Zelin Xu, Tingsong Xiao, Wenchong He, Yu Wang, and Zhe Jiang.

ACM International Conference on Advances in Geographic Information Systems (ACM SIGSPATIAL 2023)

  • Our paper introduces a novel approach called Spatial Knowledge-Infused Hierarchical Learning for improved flood mapping using Earth imagery.
  • The methodology uniquely integrates spatial knowledge and hierarchical learning to tackle issues of feature importance, accuracy, and data complexity.

Publications (Printed)

Jing Hu, Xincheng Wang, Ziheng Liao, Tingsong Xiao* (* corresponding author).

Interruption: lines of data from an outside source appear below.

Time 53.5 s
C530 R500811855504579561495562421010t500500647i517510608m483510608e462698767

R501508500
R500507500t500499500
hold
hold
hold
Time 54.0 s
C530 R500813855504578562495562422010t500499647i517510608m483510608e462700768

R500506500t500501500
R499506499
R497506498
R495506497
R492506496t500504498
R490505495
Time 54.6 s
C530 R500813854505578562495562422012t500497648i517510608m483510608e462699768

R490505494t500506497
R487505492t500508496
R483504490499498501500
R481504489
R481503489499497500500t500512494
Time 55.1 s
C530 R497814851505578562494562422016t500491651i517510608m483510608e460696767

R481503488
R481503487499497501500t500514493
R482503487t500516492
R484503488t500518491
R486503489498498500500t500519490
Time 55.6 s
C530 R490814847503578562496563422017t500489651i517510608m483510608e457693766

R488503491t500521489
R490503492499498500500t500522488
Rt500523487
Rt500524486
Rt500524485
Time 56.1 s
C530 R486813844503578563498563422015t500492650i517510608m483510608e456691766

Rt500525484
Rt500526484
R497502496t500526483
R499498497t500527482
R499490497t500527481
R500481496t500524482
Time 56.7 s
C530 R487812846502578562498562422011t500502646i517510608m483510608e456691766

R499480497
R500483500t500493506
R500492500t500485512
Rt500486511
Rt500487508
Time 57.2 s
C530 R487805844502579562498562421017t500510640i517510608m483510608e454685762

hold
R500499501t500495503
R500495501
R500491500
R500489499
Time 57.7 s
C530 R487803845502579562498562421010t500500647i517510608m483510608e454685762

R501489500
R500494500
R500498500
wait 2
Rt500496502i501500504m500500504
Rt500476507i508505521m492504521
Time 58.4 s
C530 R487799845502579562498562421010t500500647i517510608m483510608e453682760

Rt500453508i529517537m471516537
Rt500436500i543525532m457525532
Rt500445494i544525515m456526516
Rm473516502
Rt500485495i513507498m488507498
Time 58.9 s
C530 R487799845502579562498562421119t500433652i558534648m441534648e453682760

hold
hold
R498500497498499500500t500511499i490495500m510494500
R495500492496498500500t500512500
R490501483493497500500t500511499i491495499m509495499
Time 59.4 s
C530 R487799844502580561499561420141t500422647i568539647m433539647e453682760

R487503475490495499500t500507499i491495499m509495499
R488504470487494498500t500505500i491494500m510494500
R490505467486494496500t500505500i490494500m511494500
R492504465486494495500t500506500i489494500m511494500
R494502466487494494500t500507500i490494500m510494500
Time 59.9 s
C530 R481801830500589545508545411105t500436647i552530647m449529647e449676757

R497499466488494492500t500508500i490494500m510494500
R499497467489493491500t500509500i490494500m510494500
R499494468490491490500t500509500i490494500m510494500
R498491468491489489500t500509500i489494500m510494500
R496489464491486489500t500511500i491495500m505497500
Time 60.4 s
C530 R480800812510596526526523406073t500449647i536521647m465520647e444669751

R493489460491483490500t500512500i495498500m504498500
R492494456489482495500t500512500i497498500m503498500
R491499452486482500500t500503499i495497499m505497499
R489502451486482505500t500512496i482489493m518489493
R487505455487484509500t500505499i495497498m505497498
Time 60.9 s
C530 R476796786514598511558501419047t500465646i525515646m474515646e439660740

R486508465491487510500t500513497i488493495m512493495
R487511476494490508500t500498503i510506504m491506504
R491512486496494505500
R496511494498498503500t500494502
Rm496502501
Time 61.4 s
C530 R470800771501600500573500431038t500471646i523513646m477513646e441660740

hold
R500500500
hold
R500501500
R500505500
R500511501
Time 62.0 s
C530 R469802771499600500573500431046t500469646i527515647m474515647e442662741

IEEE International Conference on Multimedia and Expo (ICME 2023)

  • The paper introduces a novel multi-scale graph convolutional network (M-GCN) to efficiently process and summarize 3D point clouds by extracting local geometric features across multiple scales.

Tingsong Xiao, Lu Zeng, Xiaoshuang Shi, Xiaofeng Zhu, Guorong Wu.

International Conference on Medical Image Computing and Computer-Assisted Intervention (MICCAI 2022)

  • Our dGLCN is the first work to consider dual-graph learning by comprehensively capturing the correlations among the data to improve the generalizability and interpretability.
  • Early Accepted; Oral Paper; MICCAI 2022 Student Travel Award.

Lu Zeng, Hengxin Li, Tingsong Xiao, Fumin Shen, Zhi Zhong.

Information Processing & Management (IP&M 2022)

  • The proposed method considers the feature importance by assigning different weights to the features for solving the Training Set Bias (TSB) issue.

Xiaochen Wang, Tingsong Xiao, Jie Shao.

International Conference on Knowledge Science, Engineering and Management (KSEM 2021)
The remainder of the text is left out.